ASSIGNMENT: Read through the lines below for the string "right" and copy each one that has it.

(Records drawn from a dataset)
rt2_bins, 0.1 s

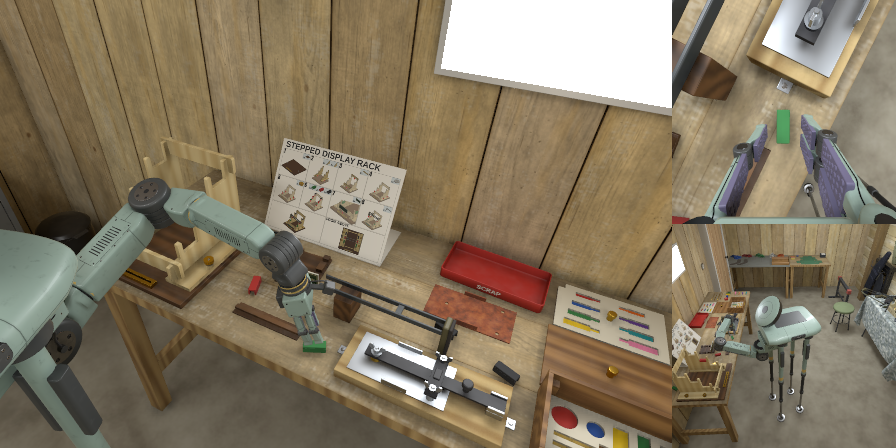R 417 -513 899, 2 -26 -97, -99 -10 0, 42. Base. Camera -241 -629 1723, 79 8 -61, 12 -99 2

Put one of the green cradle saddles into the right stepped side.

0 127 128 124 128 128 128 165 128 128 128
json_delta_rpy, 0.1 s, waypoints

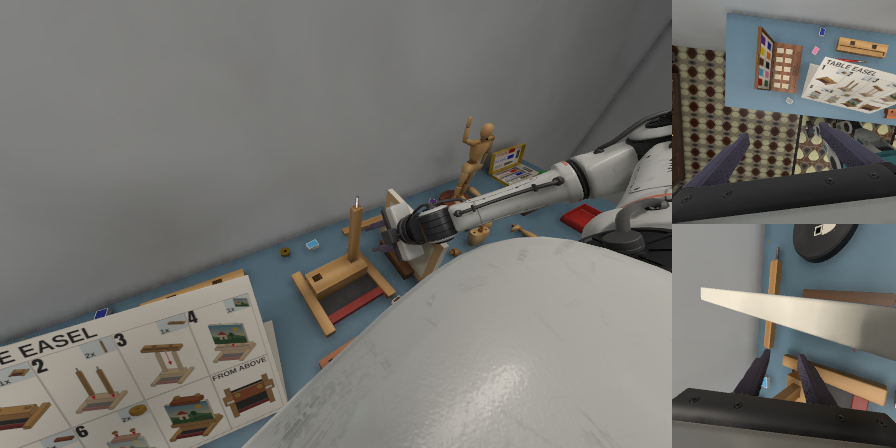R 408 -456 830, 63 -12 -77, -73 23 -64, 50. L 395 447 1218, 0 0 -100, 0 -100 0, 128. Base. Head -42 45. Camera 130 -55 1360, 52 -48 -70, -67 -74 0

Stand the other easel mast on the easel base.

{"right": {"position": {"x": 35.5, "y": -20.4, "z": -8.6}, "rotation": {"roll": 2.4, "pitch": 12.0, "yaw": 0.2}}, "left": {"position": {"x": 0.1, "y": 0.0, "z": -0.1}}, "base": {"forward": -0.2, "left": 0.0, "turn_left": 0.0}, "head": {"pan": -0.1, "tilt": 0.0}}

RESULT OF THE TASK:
Put one of the green cradle saddles into the right stepped side.
{"right": {"position": {"x": 35.5, "y": -20.4, "z": -8.6}, "rotation": {"roll": 2.4, "pitch": 12.0, "yaw": 0.2}}, "left": {"position": {"x": 0.1, "y": 0.0, "z": -0.1}}, "base": {"forward": -0.2, "left": 0.0, "turn_left": 0.0}, "head": {"pan": -0.1, "tilt": 0.0}}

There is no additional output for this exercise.